I've seen a lot of talk recently about the importance of attitude over other factors in employees and of course, this is nothing new. When it comes to performance of people in the different processes that occur in business, a better more accurate and powerful way to look at it is suitability. Suitability, typically encompasses the traits that underlie most of what determines a person's level of performance in a job or task. These include a person's key personality traits and natural tendencies, work and task preferences, motivations, decision styles and attitudes.
In knowledge/office worker processes such as accounting, sales, administrative processes etc., not only are the people often like the machines in manufacturing processes, but they have considerable choice as to when and how they do many of the tasks and often whether they do them at all. This is just one key reason why the underlying suitability traits of the person responsible for steps in a knowledge/office worker process are essential determinants of that process' performance.
Consider Enjoyment Performance Theory which is generally accepted as one explanation of human behavior. It holds that if we enjoy something, over the course of our life we embrace it, improve on it and perform increasingly well on it. On the other hand, if we do not like it, we avoid it when we can, don't focus on it positively and tend to perform poorly in that area. Consider the implications of this when someone has a crucial role in a process and they don't "enjoy" the activity and when they have many other activities i.e. processes that they can enjoy as part of their "job".
Another dimension of this issue involves our natural tendencies. Let's say you have an analyst who is passed a task, as part of a knowledge/office worker process, where a high level of precision is required . If not done precisely , expensive errors result affecting key customer relationships. What happens when this person has tendencies to be careless with details? That machine (person) performs the task rather poorly. Do you think?
In all types of processes especially knowledge/office worker processes, we believe managers fail to think through sufficiently and apply the tools to understand the people in the process. Predictably, poor results are often seen but, unfortunately, the managers usually rationalize something else as the cause.

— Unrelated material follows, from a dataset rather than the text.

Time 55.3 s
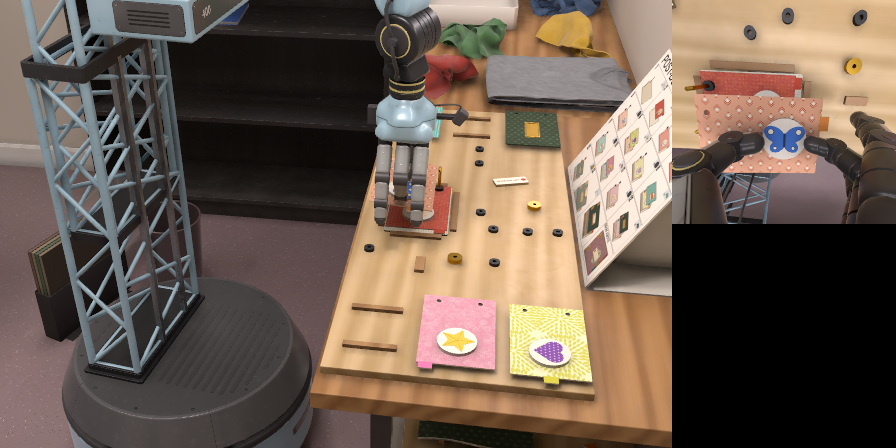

Our experience indicates that organizations of all types can achieve major productivity improvements, even a doubling of productivity, by using the powerful tools now available for understanding and predicting the performance of your people. Then, the key is to apply this understanding in the design of process including the actual roles and people in it, ensuring that you put in controls to prevent the people or roles from being changed in the future as if this does not matter!